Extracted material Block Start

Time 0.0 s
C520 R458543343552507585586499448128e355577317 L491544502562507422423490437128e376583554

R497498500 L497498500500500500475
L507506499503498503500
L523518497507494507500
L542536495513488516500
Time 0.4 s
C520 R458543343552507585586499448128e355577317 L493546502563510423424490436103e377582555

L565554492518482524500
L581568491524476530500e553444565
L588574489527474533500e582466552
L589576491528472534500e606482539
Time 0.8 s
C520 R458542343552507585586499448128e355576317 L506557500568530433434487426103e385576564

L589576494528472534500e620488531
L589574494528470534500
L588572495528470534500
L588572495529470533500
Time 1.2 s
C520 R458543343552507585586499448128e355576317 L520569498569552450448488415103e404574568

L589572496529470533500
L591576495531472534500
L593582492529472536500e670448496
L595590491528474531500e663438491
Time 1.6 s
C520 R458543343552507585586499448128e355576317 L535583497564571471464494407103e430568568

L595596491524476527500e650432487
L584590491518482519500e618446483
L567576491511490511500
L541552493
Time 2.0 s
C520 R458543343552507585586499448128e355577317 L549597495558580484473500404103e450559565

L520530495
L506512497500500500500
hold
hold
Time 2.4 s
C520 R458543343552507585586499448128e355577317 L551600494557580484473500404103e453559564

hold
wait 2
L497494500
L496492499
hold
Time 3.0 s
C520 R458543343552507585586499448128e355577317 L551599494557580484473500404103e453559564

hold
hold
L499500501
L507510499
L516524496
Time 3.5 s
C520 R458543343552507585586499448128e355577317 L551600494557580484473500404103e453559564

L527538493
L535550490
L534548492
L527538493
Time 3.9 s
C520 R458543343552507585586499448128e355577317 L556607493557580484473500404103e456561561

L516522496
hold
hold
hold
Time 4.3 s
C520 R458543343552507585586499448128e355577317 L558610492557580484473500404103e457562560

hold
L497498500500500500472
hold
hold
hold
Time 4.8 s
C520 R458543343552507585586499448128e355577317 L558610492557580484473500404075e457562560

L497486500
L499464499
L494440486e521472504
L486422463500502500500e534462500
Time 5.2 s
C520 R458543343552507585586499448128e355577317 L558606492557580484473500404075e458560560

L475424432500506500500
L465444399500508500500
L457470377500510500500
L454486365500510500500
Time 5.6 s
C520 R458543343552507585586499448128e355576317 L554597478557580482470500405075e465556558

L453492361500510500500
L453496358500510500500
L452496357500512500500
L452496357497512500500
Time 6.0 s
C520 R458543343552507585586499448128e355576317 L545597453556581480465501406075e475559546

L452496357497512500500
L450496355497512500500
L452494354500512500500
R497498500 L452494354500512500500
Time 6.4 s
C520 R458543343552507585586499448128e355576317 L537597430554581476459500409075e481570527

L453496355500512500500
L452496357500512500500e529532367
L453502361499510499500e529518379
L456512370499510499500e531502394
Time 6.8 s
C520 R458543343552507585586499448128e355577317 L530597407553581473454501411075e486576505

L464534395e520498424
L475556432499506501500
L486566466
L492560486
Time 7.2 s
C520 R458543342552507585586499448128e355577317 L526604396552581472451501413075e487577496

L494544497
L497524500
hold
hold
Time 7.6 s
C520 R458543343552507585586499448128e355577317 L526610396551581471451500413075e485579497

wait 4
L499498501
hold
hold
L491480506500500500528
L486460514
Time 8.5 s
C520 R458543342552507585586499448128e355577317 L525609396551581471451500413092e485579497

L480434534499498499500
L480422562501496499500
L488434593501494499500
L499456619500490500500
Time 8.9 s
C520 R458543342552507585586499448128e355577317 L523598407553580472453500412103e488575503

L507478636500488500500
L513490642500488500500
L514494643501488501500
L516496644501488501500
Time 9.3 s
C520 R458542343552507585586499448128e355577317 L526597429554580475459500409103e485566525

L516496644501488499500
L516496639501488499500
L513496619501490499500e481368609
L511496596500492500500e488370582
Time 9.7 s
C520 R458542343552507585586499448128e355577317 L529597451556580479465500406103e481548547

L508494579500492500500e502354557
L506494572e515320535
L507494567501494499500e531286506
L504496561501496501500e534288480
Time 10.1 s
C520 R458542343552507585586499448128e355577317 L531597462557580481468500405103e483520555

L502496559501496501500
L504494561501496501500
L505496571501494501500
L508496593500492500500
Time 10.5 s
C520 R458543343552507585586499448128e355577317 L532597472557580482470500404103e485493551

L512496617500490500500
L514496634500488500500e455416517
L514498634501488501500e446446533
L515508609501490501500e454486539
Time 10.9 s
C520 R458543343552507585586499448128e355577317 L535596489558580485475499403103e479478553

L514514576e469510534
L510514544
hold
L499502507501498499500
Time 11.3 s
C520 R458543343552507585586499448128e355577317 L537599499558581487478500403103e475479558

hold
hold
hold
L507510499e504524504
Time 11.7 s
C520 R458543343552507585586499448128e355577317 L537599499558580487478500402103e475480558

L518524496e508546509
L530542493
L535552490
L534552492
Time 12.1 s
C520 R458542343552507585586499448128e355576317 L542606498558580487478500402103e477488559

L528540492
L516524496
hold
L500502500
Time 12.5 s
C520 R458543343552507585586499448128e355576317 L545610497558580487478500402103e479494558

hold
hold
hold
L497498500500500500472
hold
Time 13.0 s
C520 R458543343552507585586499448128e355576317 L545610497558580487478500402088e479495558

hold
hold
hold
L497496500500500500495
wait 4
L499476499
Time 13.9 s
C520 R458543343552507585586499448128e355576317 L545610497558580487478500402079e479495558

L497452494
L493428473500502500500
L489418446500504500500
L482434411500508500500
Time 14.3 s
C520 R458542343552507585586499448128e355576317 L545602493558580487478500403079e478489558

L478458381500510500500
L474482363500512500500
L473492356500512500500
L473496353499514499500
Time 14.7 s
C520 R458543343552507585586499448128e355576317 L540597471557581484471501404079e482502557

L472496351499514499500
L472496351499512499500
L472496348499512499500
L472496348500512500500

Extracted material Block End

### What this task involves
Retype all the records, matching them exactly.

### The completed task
Time 0.0 s
C520 R458543343552507585586499448128e355577317 L491544502562507422423490437128e376583554

R497498500 L497498500500500500475
L507506499503498503500
L523518497507494507500
L542536495513488516500
Time 0.4 s
C520 R458543343552507585586499448128e355577317 L493546502563510423424490436103e377582555

L565554492518482524500
L581568491524476530500e553444565
L588574489527474533500e582466552
L589576491528472534500e606482539
Time 0.8 s
C520 R458542343552507585586499448128e355576317 L506557500568530433434487426103e385576564

L589576494528472534500e620488531
L589574494528470534500
L588572495528470534500
L588572495529470533500
Time 1.2 s
C520 R458543343552507585586499448128e355576317 L520569498569552450448488415103e404574568

L589572496529470533500
L591576495531472534500
L593582492529472536500e670448496
L595590491528474531500e663438491
Time 1.6 s
C520 R458543343552507585586499448128e355576317 L535583497564571471464494407103e430568568

L595596491524476527500e650432487
L584590491518482519500e618446483
L567576491511490511500
L541552493
Time 2.0 s
C520 R458543343552507585586499448128e355577317 L549597495558580484473500404103e450559565

L520530495
L506512497500500500500
hold
hold
Time 2.4 s
C520 R458543343552507585586499448128e355577317 L551600494557580484473500404103e453559564

hold
wait 2
L497494500
L496492499
hold
Time 3.0 s
C520 R458543343552507585586499448128e355577317 L551599494557580484473500404103e453559564

hold
hold
L499500501
L507510499
L516524496
Time 3.5 s
C520 R458543343552507585586499448128e355577317 L551600494557580484473500404103e453559564

L527538493
L535550490
L534548492
L527538493
Time 3.9 s
C520 R458543343552507585586499448128e355577317 L556607493557580484473500404103e456561561

L516522496
hold
hold
hold
Time 4.3 s
C520 R458543343552507585586499448128e355577317 L558610492557580484473500404103e457562560

hold
L497498500500500500472
hold
hold
hold
Time 4.8 s
C520 R458543343552507585586499448128e355577317 L558610492557580484473500404075e457562560

L497486500
L499464499
L494440486e521472504
L486422463500502500500e534462500
Time 5.2 s
C520 R458543343552507585586499448128e355577317 L558606492557580484473500404075e458560560

L475424432500506500500
L465444399500508500500
L457470377500510500500
L454486365500510500500
Time 5.6 s
C520 R458543343552507585586499448128e355576317 L554597478557580482470500405075e465556558

L453492361500510500500
L453496358500510500500
L452496357500512500500
L452496357497512500500
Time 6.0 s
C520 R458543343552507585586499448128e355576317 L545597453556581480465501406075e475559546

L452496357497512500500
L450496355497512500500
L452494354500512500500
R497498500 L452494354500512500500
Time 6.4 s
C520 R458543343552507585586499448128e355576317 L537597430554581476459500409075e481570527

L453496355500512500500
L452496357500512500500e529532367
L453502361499510499500e529518379
L456512370499510499500e531502394
Time 6.8 s
C520 R458543343552507585586499448128e355577317 L530597407553581473454501411075e486576505

L464534395e520498424
L475556432499506501500
L486566466
L492560486
Time 7.2 s
C520 R458543342552507585586499448128e355577317 L526604396552581472451501413075e487577496

L494544497
L497524500
hold
hold
Time 7.6 s
C520 R458543343552507585586499448128e355577317 L526610396551581471451500413075e485579497

wait 4
L499498501
hold
hold
L491480506500500500528
L486460514
Time 8.5 s
C520 R458543342552507585586499448128e355577317 L525609396551581471451500413092e485579497

L480434534499498499500
L480422562501496499500
L488434593501494499500
L499456619500490500500
Time 8.9 s
C520 R458543342552507585586499448128e355577317 L523598407553580472453500412103e488575503

L507478636500488500500
L513490642500488500500
L514494643501488501500
L516496644501488501500
Time 9.3 s
C520 R458542343552507585586499448128e355577317 L526597429554580475459500409103e485566525

L516496644501488499500
L516496639501488499500
L513496619501490499500e481368609
L511496596500492500500e488370582
Time 9.7 s
C520 R458542343552507585586499448128e355577317 L529597451556580479465500406103e481548547

L508494579500492500500e502354557
L506494572e515320535
L507494567501494499500e531286506
L504496561501496501500e534288480
Time 10.1 s
C520 R458542343552507585586499448128e355577317 L531597462557580481468500405103e483520555

L502496559501496501500
L504494561501496501500
L505496571501494501500
L508496593500492500500
Time 10.5 s
C520 R458543343552507585586499448128e355577317 L532597472557580482470500404103e485493551

L512496617500490500500
L514496634500488500500e455416517
L514498634501488501500e446446533
L515508609501490501500e454486539
Time 10.9 s
C520 R458543343552507585586499448128e355577317 L535596489558580485475499403103e479478553

L514514576e469510534
L510514544
hold
L499502507501498499500
Time 11.3 s
C520 R458543343552507585586499448128e355577317 L537599499558581487478500403103e475479558

hold
hold
hold
L507510499e504524504
Time 11.7 s
C520 R458543343552507585586499448128e355577317 L537599499558580487478500402103e475480558

L518524496e508546509
L530542493
L535552490
L534552492
Time 12.1 s
C520 R458542343552507585586499448128e355576317 L542606498558580487478500402103e477488559

L528540492
L516524496
hold
L500502500
Time 12.5 s
C520 R458543343552507585586499448128e355576317 L545610497558580487478500402103e479494558

hold
hold
hold
L497498500500500500472
hold
Time 13.0 s
C520 R458543343552507585586499448128e355576317 L545610497558580487478500402088e479495558

hold
hold
hold
L497496500500500500495
wait 4
L499476499
Time 13.9 s
C520 R458543343552507585586499448128e355576317 L545610497558580487478500402079e479495558

L497452494
L493428473500502500500
L489418446500504500500
L482434411500508500500
Time 14.3 s
C520 R458542343552507585586499448128e355576317 L545602493558580487478500403079e478489558

L478458381500510500500
L474482363500512500500
L473492356500512500500
L473496353499514499500
Time 14.7 s
C520 R458543343552507585586499448128e355576317 L540597471557581484471501404079e482502557

L472496351499514499500
L472496351499512499500
L472496348499512499500
L472496348500512500500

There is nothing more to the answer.